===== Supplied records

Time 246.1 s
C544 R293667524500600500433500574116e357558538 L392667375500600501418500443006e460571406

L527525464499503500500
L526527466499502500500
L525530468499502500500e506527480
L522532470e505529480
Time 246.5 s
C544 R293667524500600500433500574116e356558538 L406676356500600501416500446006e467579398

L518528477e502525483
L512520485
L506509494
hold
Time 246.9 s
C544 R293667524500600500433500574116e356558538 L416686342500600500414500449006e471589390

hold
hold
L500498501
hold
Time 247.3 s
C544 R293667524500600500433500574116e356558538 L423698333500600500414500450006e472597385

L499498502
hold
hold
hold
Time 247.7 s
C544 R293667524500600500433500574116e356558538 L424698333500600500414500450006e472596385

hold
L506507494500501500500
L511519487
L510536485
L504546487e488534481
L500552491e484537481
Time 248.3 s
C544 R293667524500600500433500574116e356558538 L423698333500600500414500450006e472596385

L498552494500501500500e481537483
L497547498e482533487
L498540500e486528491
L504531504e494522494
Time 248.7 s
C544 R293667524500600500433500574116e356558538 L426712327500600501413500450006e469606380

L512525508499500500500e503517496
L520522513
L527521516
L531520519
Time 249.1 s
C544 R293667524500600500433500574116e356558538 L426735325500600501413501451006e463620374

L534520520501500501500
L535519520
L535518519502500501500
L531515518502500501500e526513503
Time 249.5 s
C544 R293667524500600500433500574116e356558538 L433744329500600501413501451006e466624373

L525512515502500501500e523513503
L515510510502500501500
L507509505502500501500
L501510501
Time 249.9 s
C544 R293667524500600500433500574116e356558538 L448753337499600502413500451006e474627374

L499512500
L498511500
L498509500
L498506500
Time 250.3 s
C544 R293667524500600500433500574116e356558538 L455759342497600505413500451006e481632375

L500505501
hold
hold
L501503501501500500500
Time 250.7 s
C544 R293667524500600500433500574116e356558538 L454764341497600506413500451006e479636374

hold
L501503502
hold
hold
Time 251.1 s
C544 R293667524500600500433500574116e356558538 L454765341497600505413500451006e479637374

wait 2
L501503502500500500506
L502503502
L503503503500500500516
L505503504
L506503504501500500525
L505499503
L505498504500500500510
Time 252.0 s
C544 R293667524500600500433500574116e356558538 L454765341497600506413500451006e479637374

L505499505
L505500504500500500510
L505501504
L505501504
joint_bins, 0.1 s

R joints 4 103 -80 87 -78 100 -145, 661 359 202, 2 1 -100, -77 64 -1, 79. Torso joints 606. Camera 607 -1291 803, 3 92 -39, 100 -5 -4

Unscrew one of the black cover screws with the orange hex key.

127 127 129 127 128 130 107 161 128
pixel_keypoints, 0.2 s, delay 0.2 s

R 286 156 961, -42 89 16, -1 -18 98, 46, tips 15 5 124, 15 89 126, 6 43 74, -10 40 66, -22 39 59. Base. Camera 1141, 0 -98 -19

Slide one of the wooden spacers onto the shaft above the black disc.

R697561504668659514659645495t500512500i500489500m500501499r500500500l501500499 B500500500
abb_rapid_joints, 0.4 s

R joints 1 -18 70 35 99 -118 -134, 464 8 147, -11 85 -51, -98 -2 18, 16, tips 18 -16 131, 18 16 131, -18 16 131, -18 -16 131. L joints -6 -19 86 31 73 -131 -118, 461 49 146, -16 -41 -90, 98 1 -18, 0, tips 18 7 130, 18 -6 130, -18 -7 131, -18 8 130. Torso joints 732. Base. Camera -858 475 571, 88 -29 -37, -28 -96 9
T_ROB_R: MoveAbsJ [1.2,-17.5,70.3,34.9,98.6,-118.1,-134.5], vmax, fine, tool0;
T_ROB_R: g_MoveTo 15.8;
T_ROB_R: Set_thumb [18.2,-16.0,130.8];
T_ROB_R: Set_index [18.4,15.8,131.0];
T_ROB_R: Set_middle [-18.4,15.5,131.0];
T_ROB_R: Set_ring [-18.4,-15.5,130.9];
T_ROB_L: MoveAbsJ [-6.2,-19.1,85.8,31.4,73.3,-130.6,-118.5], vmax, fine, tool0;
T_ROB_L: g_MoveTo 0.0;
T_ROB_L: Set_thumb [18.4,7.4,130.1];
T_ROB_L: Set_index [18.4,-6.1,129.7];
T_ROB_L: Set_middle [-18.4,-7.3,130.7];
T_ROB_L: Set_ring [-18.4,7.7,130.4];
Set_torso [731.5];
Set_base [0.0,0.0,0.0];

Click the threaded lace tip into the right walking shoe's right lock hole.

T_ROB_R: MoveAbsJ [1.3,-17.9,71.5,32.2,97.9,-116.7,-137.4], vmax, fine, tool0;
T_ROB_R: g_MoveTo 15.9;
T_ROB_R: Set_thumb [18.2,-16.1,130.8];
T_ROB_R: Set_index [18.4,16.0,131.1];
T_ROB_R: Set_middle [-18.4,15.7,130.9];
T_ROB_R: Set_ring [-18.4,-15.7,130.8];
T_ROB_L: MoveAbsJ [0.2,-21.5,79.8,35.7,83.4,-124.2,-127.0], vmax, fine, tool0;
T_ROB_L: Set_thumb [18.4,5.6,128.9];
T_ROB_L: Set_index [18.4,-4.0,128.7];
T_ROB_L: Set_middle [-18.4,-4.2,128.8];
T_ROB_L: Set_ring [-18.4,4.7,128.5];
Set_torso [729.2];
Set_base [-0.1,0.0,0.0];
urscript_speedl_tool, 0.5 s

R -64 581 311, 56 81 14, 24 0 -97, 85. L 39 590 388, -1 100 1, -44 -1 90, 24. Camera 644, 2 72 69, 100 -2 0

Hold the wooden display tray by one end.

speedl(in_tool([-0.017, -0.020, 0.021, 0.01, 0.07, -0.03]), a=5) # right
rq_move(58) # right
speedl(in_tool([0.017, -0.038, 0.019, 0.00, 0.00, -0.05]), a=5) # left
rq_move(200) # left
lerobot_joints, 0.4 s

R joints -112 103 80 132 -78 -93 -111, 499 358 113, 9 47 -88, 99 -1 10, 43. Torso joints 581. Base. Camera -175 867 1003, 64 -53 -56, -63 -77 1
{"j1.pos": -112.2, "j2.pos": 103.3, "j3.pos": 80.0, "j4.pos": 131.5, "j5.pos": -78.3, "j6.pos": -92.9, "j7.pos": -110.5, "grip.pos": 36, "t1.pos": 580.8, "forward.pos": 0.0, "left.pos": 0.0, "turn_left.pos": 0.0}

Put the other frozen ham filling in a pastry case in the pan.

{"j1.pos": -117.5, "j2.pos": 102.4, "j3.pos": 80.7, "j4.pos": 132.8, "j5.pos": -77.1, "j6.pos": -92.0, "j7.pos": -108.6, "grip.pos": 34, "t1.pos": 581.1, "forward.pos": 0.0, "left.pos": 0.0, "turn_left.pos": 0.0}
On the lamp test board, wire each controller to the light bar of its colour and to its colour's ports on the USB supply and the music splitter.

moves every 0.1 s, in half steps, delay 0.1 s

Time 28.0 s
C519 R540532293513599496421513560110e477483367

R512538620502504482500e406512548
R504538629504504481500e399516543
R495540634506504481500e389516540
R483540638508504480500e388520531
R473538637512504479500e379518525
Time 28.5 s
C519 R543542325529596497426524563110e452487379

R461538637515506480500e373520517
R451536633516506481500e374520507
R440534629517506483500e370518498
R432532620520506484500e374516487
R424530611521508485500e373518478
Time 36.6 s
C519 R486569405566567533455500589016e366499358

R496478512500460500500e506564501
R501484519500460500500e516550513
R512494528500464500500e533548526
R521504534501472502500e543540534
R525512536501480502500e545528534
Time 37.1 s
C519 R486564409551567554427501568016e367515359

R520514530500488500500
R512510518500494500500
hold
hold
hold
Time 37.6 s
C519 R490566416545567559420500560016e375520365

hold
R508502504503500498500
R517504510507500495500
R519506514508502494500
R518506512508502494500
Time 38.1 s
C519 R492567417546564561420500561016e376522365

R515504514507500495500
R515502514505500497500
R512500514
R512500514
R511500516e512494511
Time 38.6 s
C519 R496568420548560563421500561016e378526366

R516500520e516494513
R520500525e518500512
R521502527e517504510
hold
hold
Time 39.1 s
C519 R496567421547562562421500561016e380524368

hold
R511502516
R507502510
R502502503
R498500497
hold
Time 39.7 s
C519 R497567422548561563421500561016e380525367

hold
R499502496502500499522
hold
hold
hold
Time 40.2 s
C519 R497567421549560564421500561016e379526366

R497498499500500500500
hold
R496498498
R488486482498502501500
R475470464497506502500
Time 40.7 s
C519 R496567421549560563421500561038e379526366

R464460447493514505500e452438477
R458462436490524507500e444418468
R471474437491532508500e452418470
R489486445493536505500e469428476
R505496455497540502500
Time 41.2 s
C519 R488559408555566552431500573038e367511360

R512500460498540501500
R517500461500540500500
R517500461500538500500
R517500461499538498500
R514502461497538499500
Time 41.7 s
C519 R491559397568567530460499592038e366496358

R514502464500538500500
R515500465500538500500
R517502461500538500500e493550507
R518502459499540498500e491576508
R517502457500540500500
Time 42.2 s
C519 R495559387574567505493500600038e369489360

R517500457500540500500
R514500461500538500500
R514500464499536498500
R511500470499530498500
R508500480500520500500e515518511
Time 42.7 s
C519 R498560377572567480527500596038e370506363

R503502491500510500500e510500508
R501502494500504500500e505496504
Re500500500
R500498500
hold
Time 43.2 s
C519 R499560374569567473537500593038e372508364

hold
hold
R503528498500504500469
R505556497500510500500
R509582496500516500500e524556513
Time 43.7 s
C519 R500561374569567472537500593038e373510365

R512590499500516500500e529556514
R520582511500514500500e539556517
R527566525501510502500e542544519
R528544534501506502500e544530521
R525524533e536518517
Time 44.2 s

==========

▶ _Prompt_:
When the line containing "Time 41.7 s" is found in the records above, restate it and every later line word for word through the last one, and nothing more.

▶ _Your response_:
Time 41.7 s
C519 R491559397568567530460499592038e366496358

R514502464500538500500
R515500465500538500500
R517502461500538500500e493550507
R518502459499540498500e491576508
R517502457500540500500
Time 42.2 s
C519 R495559387574567505493500600038e369489360

R517500457500540500500
R514500461500538500500
R514500464499536498500
R511500470499530498500
R508500480500520500500e515518511
Time 42.7 s
C519 R498560377572567480527500596038e370506363

R503502491500510500500e510500508
R501502494500504500500e505496504
Re500500500
R500498500
hold
Time 43.2 s
C519 R499560374569567473537500593038e372508364

hold
hold
R503528498500504500469
R505556497500510500500
R509582496500516500500e524556513
Time 43.7 s
C519 R500561374569567472537500593038e373510365

R512590499500516500500e529556514
R520582511500514500500e539556517
R527566525501510502500e542544519
R528544534501506502500e544530521
R525524533e536518517
Time 44.2 s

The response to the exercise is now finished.